Таков, сказал Сычев, — что ж с того? Но в твоем наблюдении есть и нечто поучительное. Недовольство собой — разве не это двигатель человеческого прогресса? А может быть, это и есть вечный двигатель? Тот, кто доволен собой, не ищет совершенства, такие люди живут в ладу с самими собой, они не ищут никаких доказательств, им все равно, плоская земля или квадратная, им и в голову не придет задуматься, чему равна сумма квадратов катетов, — зачем им нужны эти самые катеты, они бесплоднее смоковницы… Я не уверен в себе. А с чего бы это мне быть уверенным? Чем это таким наградил меня господь бог? Тебе легко говорить, тебе-то не надо задавать вопрос — «зачем я?» — и Сычев кивнул на картон, — с тобой все ясно.
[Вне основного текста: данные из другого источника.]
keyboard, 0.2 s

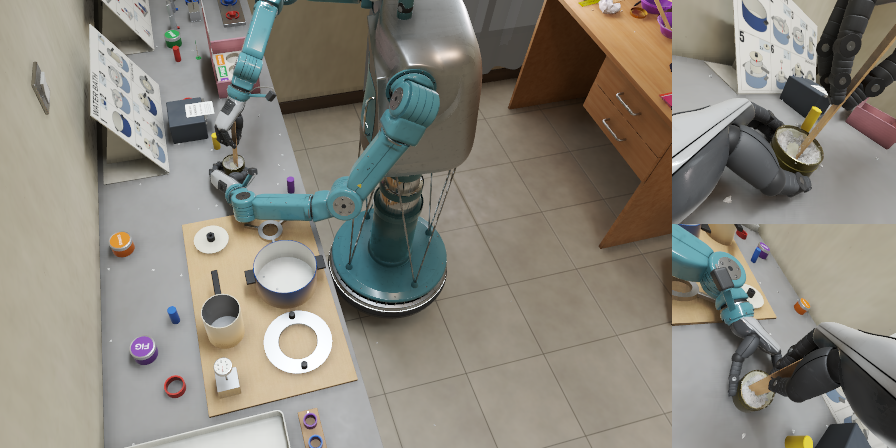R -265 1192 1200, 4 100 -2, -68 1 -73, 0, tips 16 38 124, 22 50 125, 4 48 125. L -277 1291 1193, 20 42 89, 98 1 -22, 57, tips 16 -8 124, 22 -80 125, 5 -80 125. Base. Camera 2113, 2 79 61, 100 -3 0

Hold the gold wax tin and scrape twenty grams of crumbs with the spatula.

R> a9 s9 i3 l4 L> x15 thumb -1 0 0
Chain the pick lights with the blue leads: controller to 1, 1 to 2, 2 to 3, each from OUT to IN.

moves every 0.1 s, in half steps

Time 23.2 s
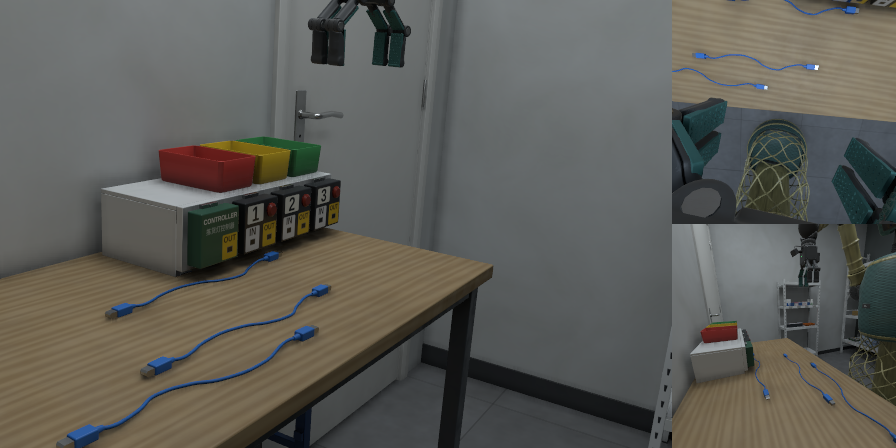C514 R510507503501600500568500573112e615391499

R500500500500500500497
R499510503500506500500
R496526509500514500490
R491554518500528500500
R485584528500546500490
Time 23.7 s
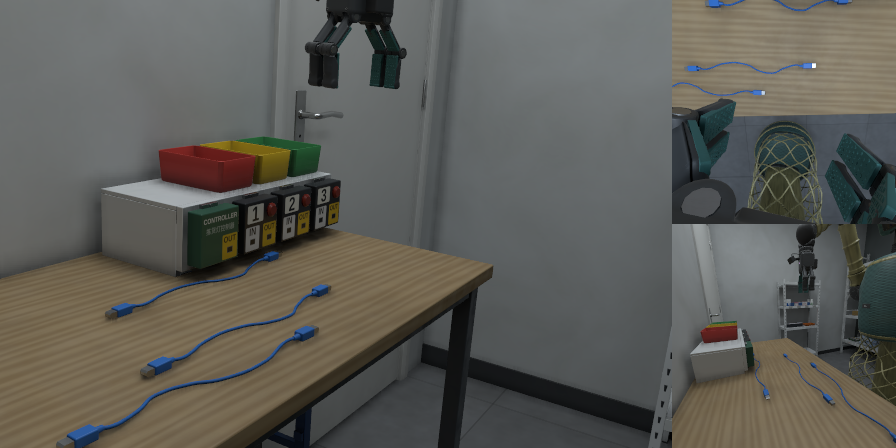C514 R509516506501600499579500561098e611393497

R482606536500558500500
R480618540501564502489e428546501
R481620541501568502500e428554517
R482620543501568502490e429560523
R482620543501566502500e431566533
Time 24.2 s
Со мной — никогда не было ясно. Зачем я? К чему я призван? Чего я стою? Я должен это понять рано или поздно. Отсюда — все. Отсюда — честолюбие: честолюбие возникает по ходу дела: сначала ты просто борешься за что-то, ты просто хочешь доказать себе, что способен сделать это, просто способен, потом ты не замечаешь, как этого становится мало…
Татищев заметил с сомнением:
— Мне кажется, что ты сам не знаешь, толком, чего ты хочешь. Поэтому ты хочешь всего, а это невозможно.
Сычев ответил:
— Лишь желая невозможного можно приблизиться к достижению возможного, того же, что легко достижимо, не стоит и желать. — И еще сказал он: — Я хочу узнать, на что я способен. Я хочу узнать, чего я стою, истинную свою цену. Узнать ее я могу только одним путем — дойти до предела.
— Ну, а дойдешь?
Тут-то Сычев и задумался. Действительно, что дальше? Постановка вопроса выглядела абсурдной: предел есть предел, но ведь и остановка есть, как прообраз смерти. Антитезой смерти является бессмертие, и ответ родился сам собой.
— А не стоило бы попытаться заглянуть за предел? — спросил он.
Это и было ответом.
9
Они вышли тем же путем, что и вошли, — через окно; но много, много часов протекло с тех пор, и многое осело в их памяти для будущих времен, когда это осевшее настоящее превратится в прошлое, давая пищу для раздумий. Это был необыкновенный день. С утра он был совсем обычным, но вот уже вечер, и они тихо идут друг подле друга, словно обремененные непосильной ношей — особенно непосильной эта ноша выглядит для Елены Николаевны, которая еле переставляет ноги. Постороннему человеку, мельком бросившему взгляд, могло бы прийти, пожалуй, в голову, что она пьяна. Она и была пьяна, да только не от вина, а от этого дня, который, словно диковинный подарок, неведомо за что поднесла ей судьба. Она была пьяна от хмельного карнавала уже давно забытых чувств, которые поднял со дна этот день, суматошный, беззаботный и веселый. Как тускло начался он для нее, с этой предстоявшей поездкой на место бывшей уже работы, расставаться с которой оказалось намного тяжелее, чем она могла бы предположить; расставаться для того, чтобы надолго осесть в замкнутую сферу довольства, где больше, чем стены материальные, на тебя со временем начинают давить иные, невидимые стены. В своей замужней жизни она забыла, что можно чувствовать себя такой свободной и делать что хочешь, не рискуя наткнуться взглядом на осуждающий взгляд или высоко поднятые брови. Этот дивный день, эти полные восхищения и желания — да, и желания тоже — мужские лица вокруг нее, взгляды, гладившие ее, как горячие ладони… Удивительно, что мы не знаем самих себя и тех глубин, что притаились до поры до времени; а может быть, мы сознательно взращиваем в нас самих ложное о себе мнение. Все, что происходило с ней сегодня, все решительно было полной противоположностью ее предшествующей жизни с четко очерченными границами добра и зла, порока и добродетели, с незыблемыми, неоспоримыми и настолько точно и четко очерченными границами, что немыслимой казалась сама мысль о возможности их нарушения.